Aamer Anwar ( Liverpool, 1967 ), eletta miglior avvocato di Scozia del 2017, ha assunto con onore la difesa della consigliera Clara Ponsatí. È rettrice dell’università di Glasgow e internazionalmente riconosciuta per la sua lotta a favore dei diritti umani. È convinta di essere questa volta di fronte a una persecuzione politica e promette di lottare sino alla fine per impedire l’estradizione della consigliera in Spagna.
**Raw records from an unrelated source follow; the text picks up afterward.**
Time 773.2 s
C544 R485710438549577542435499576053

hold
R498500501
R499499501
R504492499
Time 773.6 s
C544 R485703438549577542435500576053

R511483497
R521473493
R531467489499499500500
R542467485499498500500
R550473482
Il suo legame con la Catalunya non si limita al rapporto con la Ponsatí e per la difersa dei diritti di autodeterminazione. L’estate scorsa ha tenuto una conferenza all’università estiva di Barcellona. Il suo soggiorno a Barcellona è coinciso con gli attentati terroristici. Lei si trovava sulla Rambla e ” per dieci secondi ” è sopravvissuta. In quei giorni è rimasta orripilata dal trattamento dei mezzi di informazione spagnoli, che mettevano in tavola il processo indipendentista nel pieno del cordoglio per gli attentati.
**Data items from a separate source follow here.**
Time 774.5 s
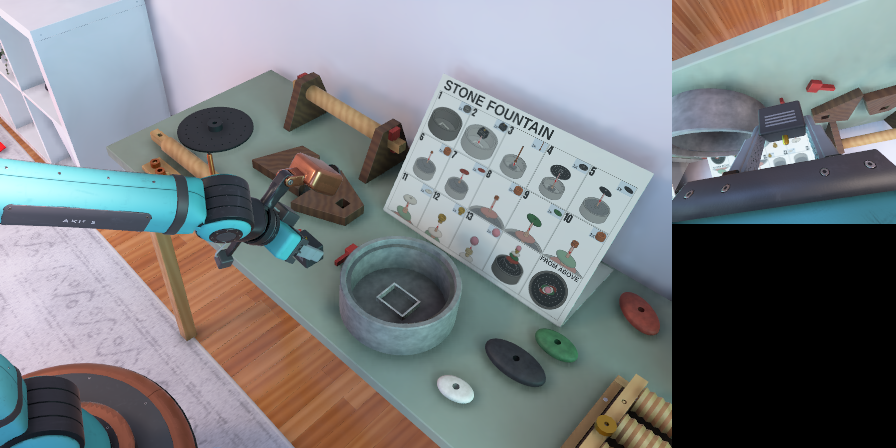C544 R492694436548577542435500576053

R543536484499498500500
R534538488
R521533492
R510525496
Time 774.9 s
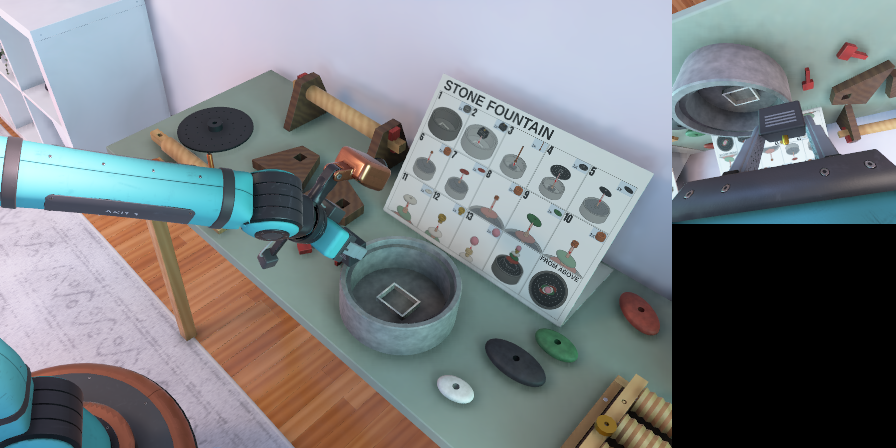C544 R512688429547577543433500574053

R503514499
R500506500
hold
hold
Perché ha accetato il caso di Clara Ponsatí?
L’anno scorso sono venuta a Barcellona per una conferenza all’università riguardo alla lotta catalana. Le do supporto, perché credo che il popolo catalano abbia il diritto di decidere riguardo al suo destino. Ho osservato con orrore come la polizia ha attaccato brutalmente persone che semplicemente chiedevano di poter esercitare il loro diritto di voto. Quando Clara mi ha contattato perché la rappresentassi, le ho risposto che sarebbe stato un onore. È una disgrazia che nell’Europa moderna dei politici possano passare la vita in prigione semplicemente per aver promosso un referendum. Si potrebbe immaginare in un altro luogo ma non in Europa.
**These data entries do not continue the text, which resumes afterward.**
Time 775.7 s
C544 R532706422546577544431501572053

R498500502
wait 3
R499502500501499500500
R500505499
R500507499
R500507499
Sono ” scappati dalla giustizia “?
Questo non lo accetto. Il popolo ha diritto di decidere il suo destino, se dovranno essere indipendenti o no. L’hanno accusata di ribellione con violenza. L’unica violenza che molti di noi hanno visto è quella dei poliziotti spagnoli il giorno del referendum. Clara non può essere considerata responsabile di quella violenza. Quello che dovrebbe fare lo Stato è mettere sotto giudizio i poliziotti che hanno attaccato il popolo catalano. Se qualcuno è responsabile della violenza quello è lo Stato spagnolo. In ogni caso, gli scampati alla giustizia sono gli agenti di polizia che hanno attaccato indiscriminatamente gente pacifica che voleva votare.
Comunque accusano la Ponsatí e gli altri esiliati di fuggire dalla giustizia…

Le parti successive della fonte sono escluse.